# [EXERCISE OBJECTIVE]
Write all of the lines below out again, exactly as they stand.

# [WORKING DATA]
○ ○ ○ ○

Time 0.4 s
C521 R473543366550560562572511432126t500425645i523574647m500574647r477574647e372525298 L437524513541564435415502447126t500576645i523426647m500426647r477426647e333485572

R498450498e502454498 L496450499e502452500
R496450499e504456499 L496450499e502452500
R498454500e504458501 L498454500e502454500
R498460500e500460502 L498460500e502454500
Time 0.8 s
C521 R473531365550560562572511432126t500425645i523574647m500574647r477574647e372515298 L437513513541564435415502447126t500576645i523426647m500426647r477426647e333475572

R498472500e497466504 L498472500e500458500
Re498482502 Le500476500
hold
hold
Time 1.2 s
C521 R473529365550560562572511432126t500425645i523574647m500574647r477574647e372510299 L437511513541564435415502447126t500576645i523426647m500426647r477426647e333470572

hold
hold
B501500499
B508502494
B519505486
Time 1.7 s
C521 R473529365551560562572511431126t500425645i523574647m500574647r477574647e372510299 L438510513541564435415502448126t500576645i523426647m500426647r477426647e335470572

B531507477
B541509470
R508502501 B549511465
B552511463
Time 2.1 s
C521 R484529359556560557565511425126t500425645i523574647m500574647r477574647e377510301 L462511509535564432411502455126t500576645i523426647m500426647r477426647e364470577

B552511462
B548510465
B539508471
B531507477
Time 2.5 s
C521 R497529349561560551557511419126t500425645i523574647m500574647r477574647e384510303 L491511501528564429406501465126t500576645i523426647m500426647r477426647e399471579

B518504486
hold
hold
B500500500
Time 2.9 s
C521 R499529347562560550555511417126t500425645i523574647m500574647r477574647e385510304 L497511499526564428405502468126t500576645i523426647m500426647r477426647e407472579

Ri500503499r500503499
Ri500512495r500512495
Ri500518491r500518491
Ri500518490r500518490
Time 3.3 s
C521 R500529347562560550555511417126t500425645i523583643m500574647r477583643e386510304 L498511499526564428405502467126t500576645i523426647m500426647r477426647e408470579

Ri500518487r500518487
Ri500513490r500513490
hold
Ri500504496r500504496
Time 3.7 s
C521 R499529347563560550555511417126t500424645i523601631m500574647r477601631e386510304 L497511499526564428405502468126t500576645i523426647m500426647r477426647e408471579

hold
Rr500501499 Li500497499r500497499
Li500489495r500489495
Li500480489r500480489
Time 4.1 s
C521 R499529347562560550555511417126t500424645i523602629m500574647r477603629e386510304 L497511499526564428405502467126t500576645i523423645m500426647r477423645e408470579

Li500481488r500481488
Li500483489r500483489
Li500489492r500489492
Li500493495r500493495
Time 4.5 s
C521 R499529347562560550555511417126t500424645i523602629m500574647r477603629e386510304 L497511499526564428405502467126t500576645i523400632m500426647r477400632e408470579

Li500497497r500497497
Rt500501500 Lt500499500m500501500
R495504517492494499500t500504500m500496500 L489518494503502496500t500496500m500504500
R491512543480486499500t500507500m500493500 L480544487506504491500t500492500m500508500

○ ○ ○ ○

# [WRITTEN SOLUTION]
Time 0.4 s
C521 R473543366550560562572511432126t500425645i523574647m500574647r477574647e372525298 L437524513541564435415502447126t500576645i523426647m500426647r477426647e333485572

R498450498e502454498 L496450499e502452500
R496450499e504456499 L496450499e502452500
R498454500e504458501 L498454500e502454500
R498460500e500460502 L498460500e502454500
Time 0.8 s
C521 R473531365550560562572511432126t500425645i523574647m500574647r477574647e372515298 L437513513541564435415502447126t500576645i523426647m500426647r477426647e333475572

R498472500e497466504 L498472500e500458500
Re498482502 Le500476500
hold
hold
Time 1.2 s
C521 R473529365550560562572511432126t500425645i523574647m500574647r477574647e372510299 L437511513541564435415502447126t500576645i523426647m500426647r477426647e333470572

hold
hold
B501500499
B508502494
B519505486
Time 1.7 s
C521 R473529365551560562572511431126t500425645i523574647m500574647r477574647e372510299 L438510513541564435415502448126t500576645i523426647m500426647r477426647e335470572

B531507477
B541509470
R508502501 B549511465
B552511463
Time 2.1 s
C521 R484529359556560557565511425126t500425645i523574647m500574647r477574647e377510301 L462511509535564432411502455126t500576645i523426647m500426647r477426647e364470577

B552511462
B548510465
B539508471
B531507477
Time 2.5 s
C521 R497529349561560551557511419126t500425645i523574647m500574647r477574647e384510303 L491511501528564429406501465126t500576645i523426647m500426647r477426647e399471579

B518504486
hold
hold
B500500500
Time 2.9 s
C521 R499529347562560550555511417126t500425645i523574647m500574647r477574647e385510304 L497511499526564428405502468126t500576645i523426647m500426647r477426647e407472579

Ri500503499r500503499
Ri500512495r500512495
Ri500518491r500518491
Ri500518490r500518490
Time 3.3 s
C521 R500529347562560550555511417126t500425645i523583643m500574647r477583643e386510304 L498511499526564428405502467126t500576645i523426647m500426647r477426647e408470579

Ri500518487r500518487
Ri500513490r500513490
hold
Ri500504496r500504496
Time 3.7 s
C521 R499529347563560550555511417126t500424645i523601631m500574647r477601631e386510304 L497511499526564428405502468126t500576645i523426647m500426647r477426647e408471579

hold
Rr500501499 Li500497499r500497499
Li500489495r500489495
Li500480489r500480489
Time 4.1 s
C521 R499529347562560550555511417126t500424645i523602629m500574647r477603629e386510304 L497511499526564428405502467126t500576645i523423645m500426647r477423645e408470579

Li500481488r500481488
Li500483489r500483489
Li500489492r500489492
Li500493495r500493495
Time 4.5 s
C521 R499529347562560550555511417126t500424645i523602629m500574647r477603629e386510304 L497511499526564428405502467126t500576645i523400632m500426647r477400632e408470579

Li500497497r500497497
Rt500501500 Lt500499500m500501500
R495504517492494499500t500504500m500496500 L489518494503502496500t500496500m500504500
R491512543480486499500t500507500m500493500 L480544487506504491500t500492500m500508500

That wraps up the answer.